DADA121/qwen2.5-0.5b-math-sft-new
TEXT GENERATIONConcurrency Cost:1Model Size:0.5BQuant:BF16Ctx Length:32kPublished:Apr 11, 2026Architecture:Transformer Cold

DADA121/qwen2.5-0.5b-math-sft-new is a 0.5 billion parameter language model based on the Qwen2.5 architecture, fine-tuned for mathematical tasks. With a context length of 32768 tokens, this model is designed for specialized applications requiring numerical reasoning and problem-solving capabilities. It aims to provide enhanced performance in mathematical domains compared to general-purpose language models of similar size.

Loading preview...

Model Overview

The DADA121/qwen2.5-0.5b-math-sft-new is a compact 0.5 billion parameter language model built upon the Qwen2.5 architecture. This model has undergone supervised fine-tuning (SFT) specifically to enhance its performance in mathematical reasoning and problem-solving tasks.

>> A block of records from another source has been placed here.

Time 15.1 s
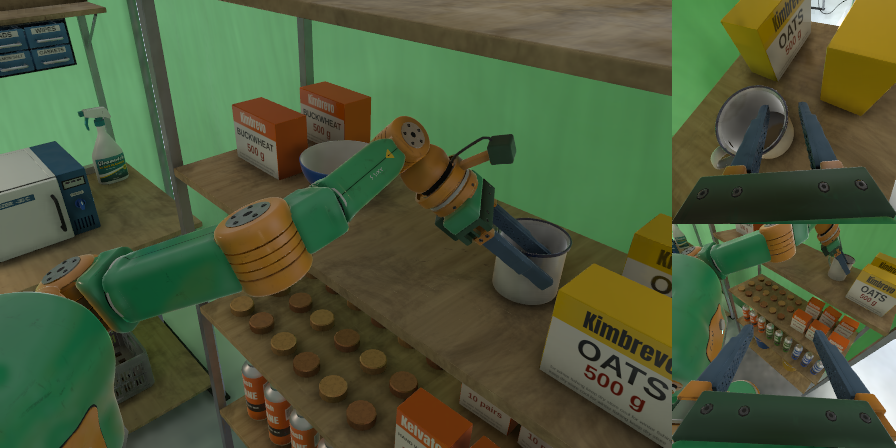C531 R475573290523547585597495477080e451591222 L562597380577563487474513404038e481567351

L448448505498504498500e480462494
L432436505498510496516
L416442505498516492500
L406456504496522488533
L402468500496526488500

It features a substantial context window of 32768 tokens, allowing it to process longer mathematical problems and related textual information.

Key Capabilities

  • Mathematical Task Specialization: Fine-tuned to excel in mathematical contexts, suggesting improved accuracy and understanding for numerical problems.
  • Extended Context Window: Supports a 32768-token context length, beneficial for complex multi-step mathematical problems or data-rich inputs.
  • Compact Size: At 0.5 billion parameters, it offers a smaller footprint for deployment while focusing on a specialized domain.

Good For

  • Applications requiring a dedicated model for mathematical computations and reasoning.
  • Scenarios where a smaller, specialized model is preferred over larger, general-purpose LLMs for efficiency.
  • Tasks involving processing and generating responses for mathematical queries within a long context.